Raisin oversupply prompts San Joaquin Valley growers to pull thousands of acres of grapevines

By Kim Baca, The Associated Press
Wednesday June 26, 2002

FRESNO — Faced with an oversupply of raisins in the United States, federal food regulators have approved a late-season grapevine removal program in the San Joaquin Valley that supplies most of the nation’s raisins. 

Starting Tuesday, raisin farmers were allowed to prune or yank out about 8,000 acres of grapevines to help reduce the number of raisins produced and stored in the nation. 

The Raisin Administrative Committee, an organization that manages quality standards and oversupply stocks, asked the U.S. Department of Agriculture last month for the removal program after seeing projections of this year’s crop. 

About 400,000 tons of raisins are expected to be harvested through September. Last year’s crop was 373,000 tons. In 2000, raisin producers had their largest crop to date, about 433,000 tons. 

Richard Garabedian, Raisin Administrative Committee chairman, said the vine-pull program will help lower the stock of raisins and get California’s 5,000 raisin growers better prices for their product. 

“In the past two years, the prices have been so bad that a lot of farmers are losing their ranches from Bakersfield to Los Banos,” he said. “Some banks are refusing to lend ... because they are afraid they are not going to get paid back.” 

California, primarily the San Joaquin Valley, supplies most of the nation’s raisins, as well as 40 percent of the world’s raisins. 

Raisin supplies have increased in the nation due to imports from Turkey, Iran, Greece, Chile, Australia and South Africa, where labor costs are lower, said Stephen Vasquez, a farm adviser at the University of California. 

The acreage of grapes planted has remained at 280,000 for the past decade. But growers who once sold fruit to grocery stores, or the juice or wine industries, have shifted to raisins because of escalating labor and other costs. 

The vine-removal program will help growers like 80-year-old Harry Rustigian of Fowler, who makes about $540 for a ton of raisins, though it costs him an average of $800 a ton to grow them. In 2000, a grower received $1,211 a ton. 

He had hired help to work with him on his 100-acre farm until prices got so bad two years ago. 

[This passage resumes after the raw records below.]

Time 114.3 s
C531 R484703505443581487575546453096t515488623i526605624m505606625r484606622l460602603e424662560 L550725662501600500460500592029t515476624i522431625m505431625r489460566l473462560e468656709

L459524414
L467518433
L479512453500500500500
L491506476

“I remember the Depression time and we’d make enough money if we worked hard. You just can’t make it today because everything you buy is expensive and we sell the raisins very cheap,” said Rustigian, who now lives off his retirement savings. 

This season, Rustigian and other growers will be compensated by the Raisin Administrative Committee if they prune their vines by July 31. Growers will be given a bonus if they pull out the vine completely, Garabedian said. It takes a grapevine three years to produce grapes. 

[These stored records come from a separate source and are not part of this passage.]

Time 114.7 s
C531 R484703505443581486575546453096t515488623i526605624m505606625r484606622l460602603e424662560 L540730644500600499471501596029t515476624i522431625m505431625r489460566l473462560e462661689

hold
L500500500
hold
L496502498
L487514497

While vine-pull programs are relatively common, this is the first time it has been requested and approved this late in the season, which ends in three months. 

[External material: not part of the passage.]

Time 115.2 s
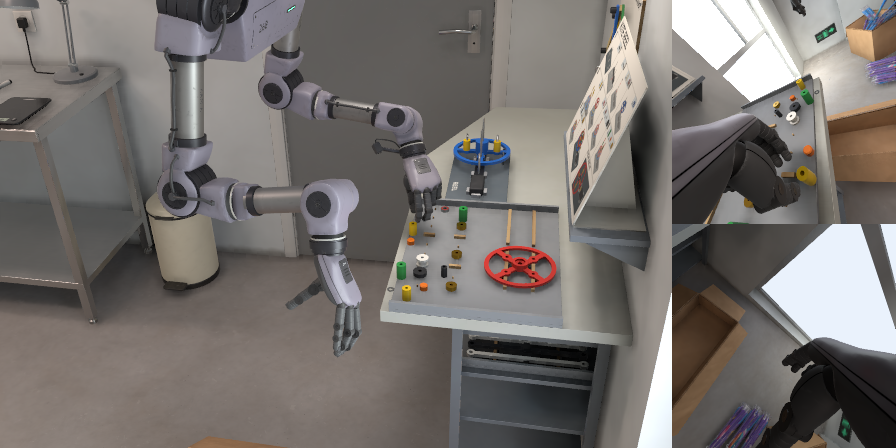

The USDA approved the committee’s request because of declining shipments of raisins in the country in the past seven years, department spokesman George Chartier said. About 366,000 tons of raisins were shipped in the nation in 1994, compared with 295,000 tons in 2001. 

Meanwhile, growers are looking at ways to increase sales. 

Last year, the industry brought back the “Dancing Raisins,” a mid-1980s print and television ad campaign that used animated clay raisins to encourage people to eat and cook with California raisins. 

But the television campaign now appears only on the Food Network, targeting a small market, because the California Raisin Marketing Board has meager means after growers have received low prices for their product in the past two years. 

The marketing board, an organization that collects fees from growers for research and advertising, also has launched an ad campaign, “Look Who’s Cooking with Raisins,” featuring celebrity chefs. 

But despite the renewed push, the board hasn’t seen an increase in raisin shipments, said Ron Worthley, the board’s senior vice president. He said the group would like to do more advertising, but can’t afford it. 

Growers now pay $17.50 per ton of raisins to the board, because sales are so flat. When the “Dancing Raisins” were introduced on prime time in the 1980s, raisin growers paid $65 a ton.